Le Journal du Real
·19 avril 2025
Le Real Madrid, un orchestre sans chef depuis le départ de Kroos

Le Journal du Real
·19 avril 2025
Quand Toni Kroos a quitté le Real Madrid, il l’a fait à sa manière. Sans grand discours, sans pathos, mais avec élégance. Une sortie par la grande porte, une Ligue des champions en poche, des enfants au bord du terrain et cette image d’un homme qui quitte la scène sans l’avoir ternie. Pourtant, son départ a laissé un vide. Pas seulement émotionnel. Un vide stratégique, visible, presque palpable. Le Real Madrid pensait pouvoir tourner la page en regardant vers demain, mais le football, lui, ne tourne pas si vite.
Dans les couloirs du Bernabéu, on avait tout prévu. L’avenir était entre les mains de Valverde, Tchouaméni et Camavinga. Trois profils puissants, modernes, capables de couvrir des kilomètres et de faire du bruit dans un football devenu frénétique. Mais à trop miser sur le volume, le Real Madrid a oublié la nuance. Celle qu’apportait Kroos, capable de ralentir un match, de poser le tempo, de contrôler les battements d’un match comme on règle un métronome.
Le problème, ce n’est pas le talent. Individuellement, les trois milieux ont de quoi briller dans n’importe quel club européen. Mais aucun ne possède ce sens du jeu, cette capacité à organiser, à éclairer. Valverde a gardé le numéro 8, mais pas l’essence. Camavinga et Tchouaméni ont été perturbés par les blessures et les repositionnements. Et dans les mauvais soirs, nombreux cette saison, la question est revenue : qui commande au milieu ? Qui pense le jeu ? Qui donne le calme dans la tempête ?
Le souci est aussi philosophique d’après Relevo. Florentino Pérez voulait une équipe plus physique, plus directe, presque brutale dans l’intensité. Mais il a confié cette partition à un chef d’orchestre qui ne parle pas ce langage. Ancelotti, ancien milieu des années 80, ne croit pas au tout-puissant pressing. Il croit au contrôle, à la régulation, à l’ordre. Lui donner un milieu sans régisseur, c’était comme demander à un pianiste classique de diriger un groupe de rock sans partition.
Alors Madrid s’est cherché. Dani Ceballos, parfois évoqué comme l’héritier, n’a jamais pleinement convaincu. Modric, lui, reste une légende, mais en version réduite. Et même dans les scénarios les plus fous, Arda Güler ou Nico Paz n’ont jamais semblé être une réponse crédible pour cette zone. La rupture entre les idées de la direction et les besoins de l’entraîneur s’est creusée au fil des semaines. Jusqu’à ce que l’élimination européenne vienne sanctionner cette désunion.

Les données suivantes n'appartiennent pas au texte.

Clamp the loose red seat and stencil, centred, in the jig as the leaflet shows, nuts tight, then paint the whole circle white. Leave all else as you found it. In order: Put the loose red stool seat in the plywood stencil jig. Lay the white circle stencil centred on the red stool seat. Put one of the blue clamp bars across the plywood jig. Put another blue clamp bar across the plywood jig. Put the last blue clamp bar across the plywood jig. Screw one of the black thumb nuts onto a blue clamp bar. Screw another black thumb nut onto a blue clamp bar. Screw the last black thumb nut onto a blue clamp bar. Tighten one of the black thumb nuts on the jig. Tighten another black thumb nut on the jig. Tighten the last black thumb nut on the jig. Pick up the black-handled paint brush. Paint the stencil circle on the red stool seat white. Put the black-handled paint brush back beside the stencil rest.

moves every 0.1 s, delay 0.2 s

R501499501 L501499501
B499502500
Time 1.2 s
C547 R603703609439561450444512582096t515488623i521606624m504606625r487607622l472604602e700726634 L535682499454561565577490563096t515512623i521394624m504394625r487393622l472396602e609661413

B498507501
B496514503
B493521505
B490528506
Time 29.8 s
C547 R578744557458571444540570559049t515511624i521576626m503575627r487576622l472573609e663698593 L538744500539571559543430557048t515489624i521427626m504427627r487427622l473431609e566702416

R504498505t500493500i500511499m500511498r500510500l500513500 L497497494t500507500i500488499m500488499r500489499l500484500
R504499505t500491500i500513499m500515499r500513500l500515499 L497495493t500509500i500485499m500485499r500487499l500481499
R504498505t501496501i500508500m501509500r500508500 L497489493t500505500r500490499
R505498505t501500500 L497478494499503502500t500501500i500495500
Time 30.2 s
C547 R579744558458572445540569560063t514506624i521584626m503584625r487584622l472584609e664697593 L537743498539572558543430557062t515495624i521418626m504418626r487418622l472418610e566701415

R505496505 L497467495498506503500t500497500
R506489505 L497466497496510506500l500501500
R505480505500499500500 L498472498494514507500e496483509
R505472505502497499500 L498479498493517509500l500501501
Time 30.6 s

Le Real Madrid voulait prouver qu’il pouvait vivre sans Toni Kroos. Il a surtout montré à quel point ce genre de joueur est irremplaçable. Non pas pour ses statistiques, mais pour sa lecture du jeu. Pour sa capacité à faire simple dans un football devenu trop complexe. Pour le lien invisible qu’il créait entre la défense et l’attaque. Kroos est parti au bon moment, mais peut-être que le club, lui, s’est trompé de timing.